И чтобы быть услышанным в густом лесу идей, объяснений и концепций, разумнее всего сперва сформулировать основные положения современной мифологии и контрмифологии «свержения ига», а затем торжественно большую часть таких мифов развалить.

Миф № 1. «Стояние на Угре» положило конец монголо-татарскому игу

Завершение исторического этапа, условно названного «татаро-монгольским игом», — это процесс, а не событие. Это не результат «озарения» гениального полководца, это не результат «коварного плана» в исполнении великомудрого политика (хотя и полководцы, и политики сыграли свою роль). Это — итог огромного страшного труда всей страны в течение многих лет. Однако, обращаясь к источникам, вполне можно выявить основные вехи этого процесса, выявить ключевые события, что продемонстрировали оформившиеся изменения военно-политических отношений в системе Москва — Орда.

1459 г. «Того же лета татарове Сиди Ахметевы, похваляся, на Русь пошли. И князь велики Василеи отпусти противу их к берегу сына своего великого князя Ивана со многими силами.
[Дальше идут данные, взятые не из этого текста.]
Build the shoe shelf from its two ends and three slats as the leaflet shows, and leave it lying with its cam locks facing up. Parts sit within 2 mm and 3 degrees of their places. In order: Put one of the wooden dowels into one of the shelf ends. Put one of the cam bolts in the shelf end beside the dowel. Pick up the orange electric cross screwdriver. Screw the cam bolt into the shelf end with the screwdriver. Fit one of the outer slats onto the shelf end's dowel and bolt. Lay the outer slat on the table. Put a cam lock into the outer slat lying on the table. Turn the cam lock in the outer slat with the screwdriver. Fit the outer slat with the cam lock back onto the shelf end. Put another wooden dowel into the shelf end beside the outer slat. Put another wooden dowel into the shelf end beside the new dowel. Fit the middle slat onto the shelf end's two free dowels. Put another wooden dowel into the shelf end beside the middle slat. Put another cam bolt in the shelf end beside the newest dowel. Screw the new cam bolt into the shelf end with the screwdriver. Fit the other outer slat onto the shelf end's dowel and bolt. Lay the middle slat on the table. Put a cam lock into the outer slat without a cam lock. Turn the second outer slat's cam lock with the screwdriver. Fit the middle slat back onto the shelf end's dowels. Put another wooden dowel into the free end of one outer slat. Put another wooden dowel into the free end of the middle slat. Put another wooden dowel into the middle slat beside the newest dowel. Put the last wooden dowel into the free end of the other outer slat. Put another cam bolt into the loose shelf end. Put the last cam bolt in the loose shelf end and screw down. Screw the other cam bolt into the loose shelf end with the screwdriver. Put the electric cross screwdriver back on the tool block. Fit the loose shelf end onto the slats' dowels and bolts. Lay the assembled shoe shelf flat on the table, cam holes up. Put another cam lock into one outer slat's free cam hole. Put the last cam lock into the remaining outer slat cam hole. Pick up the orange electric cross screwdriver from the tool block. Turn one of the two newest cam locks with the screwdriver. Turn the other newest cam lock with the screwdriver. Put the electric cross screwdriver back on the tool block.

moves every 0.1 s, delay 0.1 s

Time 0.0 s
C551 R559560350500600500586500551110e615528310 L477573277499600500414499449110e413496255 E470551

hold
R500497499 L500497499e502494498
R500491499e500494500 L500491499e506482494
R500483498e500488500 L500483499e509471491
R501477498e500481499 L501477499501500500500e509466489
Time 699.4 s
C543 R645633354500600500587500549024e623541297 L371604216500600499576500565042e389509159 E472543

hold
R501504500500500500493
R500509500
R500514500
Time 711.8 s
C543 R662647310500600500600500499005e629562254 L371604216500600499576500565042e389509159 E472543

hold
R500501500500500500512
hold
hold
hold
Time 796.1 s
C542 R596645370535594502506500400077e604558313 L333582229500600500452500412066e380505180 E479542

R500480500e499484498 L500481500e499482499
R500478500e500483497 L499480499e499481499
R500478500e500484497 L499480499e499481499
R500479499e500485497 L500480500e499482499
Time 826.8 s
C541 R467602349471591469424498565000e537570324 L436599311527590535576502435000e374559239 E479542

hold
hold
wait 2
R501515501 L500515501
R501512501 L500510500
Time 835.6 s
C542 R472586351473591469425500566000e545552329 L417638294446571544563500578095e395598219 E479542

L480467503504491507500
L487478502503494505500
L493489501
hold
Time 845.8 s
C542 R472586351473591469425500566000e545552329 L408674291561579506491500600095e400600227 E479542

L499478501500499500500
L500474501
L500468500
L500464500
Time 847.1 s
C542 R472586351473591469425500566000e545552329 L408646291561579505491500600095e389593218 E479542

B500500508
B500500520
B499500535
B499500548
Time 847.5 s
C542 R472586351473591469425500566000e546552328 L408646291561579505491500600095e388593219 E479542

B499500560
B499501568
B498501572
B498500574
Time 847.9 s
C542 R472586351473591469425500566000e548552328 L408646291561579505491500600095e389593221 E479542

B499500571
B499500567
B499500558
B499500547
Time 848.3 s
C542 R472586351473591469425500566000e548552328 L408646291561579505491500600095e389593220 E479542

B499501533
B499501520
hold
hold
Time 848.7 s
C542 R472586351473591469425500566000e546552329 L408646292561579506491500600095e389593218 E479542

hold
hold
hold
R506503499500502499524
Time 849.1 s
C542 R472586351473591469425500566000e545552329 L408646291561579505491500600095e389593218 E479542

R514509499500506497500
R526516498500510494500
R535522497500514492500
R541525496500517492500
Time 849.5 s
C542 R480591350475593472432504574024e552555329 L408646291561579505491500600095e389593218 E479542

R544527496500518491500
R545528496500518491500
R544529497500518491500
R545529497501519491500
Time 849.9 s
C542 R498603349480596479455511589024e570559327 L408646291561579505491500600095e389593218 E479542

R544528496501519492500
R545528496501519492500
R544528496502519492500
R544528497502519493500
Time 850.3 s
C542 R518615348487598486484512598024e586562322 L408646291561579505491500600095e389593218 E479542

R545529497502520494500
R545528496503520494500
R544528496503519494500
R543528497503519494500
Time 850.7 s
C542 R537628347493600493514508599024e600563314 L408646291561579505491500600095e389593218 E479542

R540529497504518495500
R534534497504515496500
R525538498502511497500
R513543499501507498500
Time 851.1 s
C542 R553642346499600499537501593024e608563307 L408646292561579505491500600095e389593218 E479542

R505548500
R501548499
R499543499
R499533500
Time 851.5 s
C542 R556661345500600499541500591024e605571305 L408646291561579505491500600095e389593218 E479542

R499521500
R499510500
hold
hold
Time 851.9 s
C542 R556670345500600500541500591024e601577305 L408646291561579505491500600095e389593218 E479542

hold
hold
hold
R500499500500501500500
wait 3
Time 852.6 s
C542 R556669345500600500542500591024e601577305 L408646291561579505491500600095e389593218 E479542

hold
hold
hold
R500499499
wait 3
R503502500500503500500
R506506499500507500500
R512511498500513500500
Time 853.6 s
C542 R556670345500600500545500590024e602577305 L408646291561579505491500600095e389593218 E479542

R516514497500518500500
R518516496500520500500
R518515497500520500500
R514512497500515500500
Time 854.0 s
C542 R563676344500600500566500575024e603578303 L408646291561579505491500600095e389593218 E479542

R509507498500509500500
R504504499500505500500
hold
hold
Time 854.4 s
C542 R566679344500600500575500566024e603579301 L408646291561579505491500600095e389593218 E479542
Пришедшим же татаром к берегу, и не перепусти их князь велики, но отбися от них, они же побегоша….» [ПСРЛ. Т. 25. С. 276; Вологодско-Пермская летопись. ПСРЛ. Т. 26].

Вычленяем ключевые слова: поход татар, «похваляся», великий князь Иван… и Берег, то есть берег Оки. Двигаемся далее. Пропускаем несколько малых татарских походов, завершившихся безрезультатно.

И вот где-то в конце июля 1472 г. «злочестивый царь Ординский Ахмут подвижеся на Русскую землю со многими силами». Иван III, ставший к тому моменту уже единовластным правителем, «слышавшее же то… посла воевод своих к Берегу… князя Данила да князя Ивана Стригу». Ахмат в тот раз удачно обошел место основной концентрации русских сил на Берегу, но потерял драгоценное время на осаду героического Алексина и упустил возможность для прорыва русской обороны по Оке. В этот раз основные силы русских продемонстрировали, что скоростью перемещения они не уступают ордынцам: практически за сутки к бродам у Алексина подошли сильные полки Василия Михайловича Удалого и Юрия Дмитровского, практически исключив возможность переправы через серьезную водную преграду. Завершилась же эпопея со стоянием на Оке-1472 весьма характерным эпизодом: запущенная дезинформация о готовящемся ударе касимовских татар по обозам ханского войска заставила потерявшего инициативу Ахмата спешно отступить [Московский летописный свод конца XV в. ПСРЛ. Т. 25, С. 297; Типографская летопись. ПСРЛ. Т. 24, С. 129–193; Ермолинская летопись. ПСРЛ. Т. 23. С. 160–161].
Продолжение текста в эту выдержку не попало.